— Не знал, что сюда пускают кого попало, — обращаюсь к симпатичной барменше, и та пожимает плечами.
— Всяко бывает.
А старая перечница поднимается со стула и идет в мою сторону… Боже, только этого мне не хватало! Очень хочется сбежать, вот только некуда, да и штормит меня знатно — лучше бы дождаться опоры в виде двух женских прелестных ручек и всего остального, к ним прилагающегося.
— Что пьете? — интересуется навязчивая старуха, и я приподнимаю стакан.
— «Текилу Бум». Пробовали?
— Мерзкое пойло, — кривится собеседница, чем невольно заинтересовывает. — Я пью только «Лонг-Айленд»… Все остальное — пфф! — водичка с детского утренничка. — И командует: — Девушка, еще две порции. — В сторону Юлиана: — Я угощаю.
Тот вскидывает брови:
— Не каждый день встретишь такую…
— Старуху? — подсказывает бойкая знакомая. — Мне семьдесят пять, и я не стыжусь говорить об этом. — Подхватывает заказанный напиток: — Ну, выпьем за знакомство! Давай, приятель, — и ловко опрокидывает в себя немаленькую такую порцию.
У меня округляются глаза: упасть лицом в грязь перед бойкой старушонкой вовсе не хочется, и порция коктейля почти идет носом, когда я с усилием загоняю ее назад в протестующий против подобного надругательства желудок.
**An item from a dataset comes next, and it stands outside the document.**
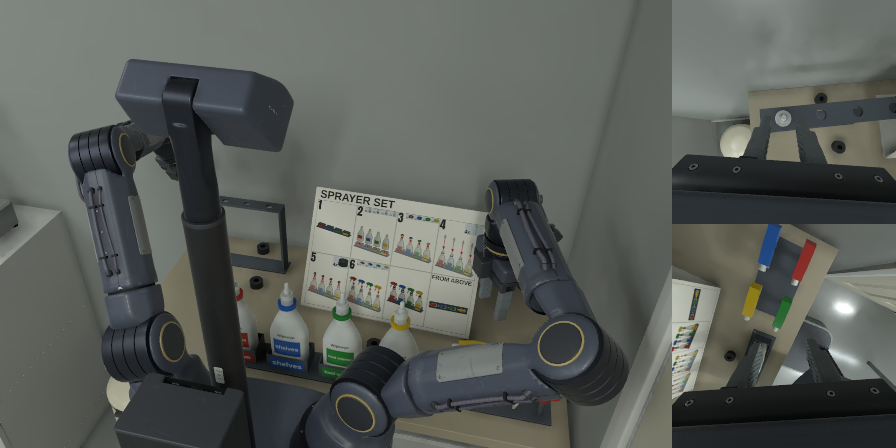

И пока я борюсь с тошнотворными спазмами, старая кошелка всплескивает руками:
— Мамочки моя родная, я ж забыла про апельсин! — И поясняет: — «Лонг-Айленд» без апельсина — все равно, что Париж без Эйфелевой башни… Деточка, — в сторону услужливой барменши, — нам пару долек апельсина, пожалуйста, и… повтори предыдущий заказ. Мы должны сделать все, как надо… Ну, ты готов ко второму кругу? — спрашивает меня с азартным блеском в глазах, и, заметив, должно быть, как меня перекашивает от подобной перспективы (ничего не могу с этим поделать), добавляет: — Парень ты хилый, я погляжу, боязно и настаивать.
Я сглатываю и пьяно вскидываюсь:
— Еще посмотрим, кто из нас хилый. Стакан мне и дольку апельсина!
Новая порция алкоголя заливает носоглотку, и я отфыркиваюсь, подобно захлебнувшемуся коту — в ушах нарастает оглушающий звон, все тело сводит колючей судорогой.
— Что с тобой? — восклицает навязчивая старуха, хватая меня за рукав. Дальше все словно в тумане: меня ведет куда-то в сторону, погружает в ватную какофонию взрывающихся в голове звуков, а потом и вовсе опрокидывает в глубокую темноту…
Я просыпаюсь с оглушительно бухающим в голове набатом из тысячи барабанных установок. Яркий свет из незашторенного окна мучительно режет глаза…
Что за наказание?! Приподнимаю тяжелую голову, придерживая ее руками, словно переполненный водой аквариум, и принимаю, наконец, вертикальное положение.
Ого, я в своей постели! Весьма любопытно.
Все произошедшее прошлым вечером — все, кроме пышногрудой барменши, с которой я собирался развлечься, — кажется довольно смутным и полустертым. Как я вообще вернулся домой? Загадка, как ни крути.
И я все еще продолжаю биться над ее разрешением, когда дверь моей спальни открывается, и в комнату входит моя вчерашняя знакомая, та самая, пышногрудая — я даже глаза округляю.
— Держи вот, — она подает мне стакан воды и таблетку аспирина. — Г олова, должно быть, раскалывается!
Принимаю подаяние и гляжу на нее, не отводя взгляда: она ведет себя так, словно мы давно и близко знакомы.
— Раскалывается, — сиплю, все еще пытаясь уложить вчерашние события в своей голове. И спрашиваю: — А ты здесь как оказалась? Мы с тобой того самого или как?
— Или как, — отзывается девушка, сложив руки на пышной груди. — Ты был просто в зюзю, мне пришлось тащить тебя на себе.
Во мне мгновенно срабатывает первобытный инстинкт, и я протягиваю недовольной девице руку ладонью вверх.
— Хочешь «станцуем» сейчас? — предлагаю с улыбкой. — Я только «за». Утро хорошо на мне сказывается…
Та скептически заламывает бровь.
— Даже с похмелья? — и многозначительно поглядывает на мой пах. — Боюсь, ты себя переоцениваешь!
В этот момент комнату наполняют странные звуки, похожие на жалобное мяуканье новорожденного котенка, и я в недоумении гляжу на девушку, имени которой так и не удосужился узнать.